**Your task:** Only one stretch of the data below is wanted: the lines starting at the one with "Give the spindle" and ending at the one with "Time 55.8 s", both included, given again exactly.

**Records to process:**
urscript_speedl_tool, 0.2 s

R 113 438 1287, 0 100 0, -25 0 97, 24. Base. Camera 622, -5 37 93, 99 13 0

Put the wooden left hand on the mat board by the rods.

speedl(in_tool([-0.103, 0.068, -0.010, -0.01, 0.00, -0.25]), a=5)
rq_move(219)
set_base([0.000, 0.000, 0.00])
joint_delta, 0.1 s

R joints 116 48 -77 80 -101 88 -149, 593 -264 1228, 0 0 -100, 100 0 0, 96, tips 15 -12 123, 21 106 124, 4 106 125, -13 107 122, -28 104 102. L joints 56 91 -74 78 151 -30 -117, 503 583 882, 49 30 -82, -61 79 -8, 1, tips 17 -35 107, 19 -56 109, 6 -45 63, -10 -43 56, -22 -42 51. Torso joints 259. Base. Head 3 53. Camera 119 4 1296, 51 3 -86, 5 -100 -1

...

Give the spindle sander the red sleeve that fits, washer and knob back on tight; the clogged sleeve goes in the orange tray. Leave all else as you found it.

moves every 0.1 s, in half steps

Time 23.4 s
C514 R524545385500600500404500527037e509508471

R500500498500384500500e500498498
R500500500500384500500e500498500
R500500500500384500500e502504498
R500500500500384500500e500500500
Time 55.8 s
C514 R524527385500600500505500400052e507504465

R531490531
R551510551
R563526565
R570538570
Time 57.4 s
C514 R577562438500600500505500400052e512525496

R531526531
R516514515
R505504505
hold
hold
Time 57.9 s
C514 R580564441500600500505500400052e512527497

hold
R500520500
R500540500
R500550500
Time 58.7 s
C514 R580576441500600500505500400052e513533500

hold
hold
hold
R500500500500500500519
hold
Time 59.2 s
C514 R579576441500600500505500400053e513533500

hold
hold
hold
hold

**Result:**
Give the spindle sander the red sleeve that fits, washer and knob back on tight; the clogged sleeve goes in the orange tray. Leave all else as you found it.

moves every 0.1 s, in half steps

Time 23.4 s
C514 R524545385500600500404500527037e509508471

R500500498500384500500e500498498
R500500500500384500500e500498500
R500500500500384500500e502504498
R500500500500384500500e500500500
Time 55.8 s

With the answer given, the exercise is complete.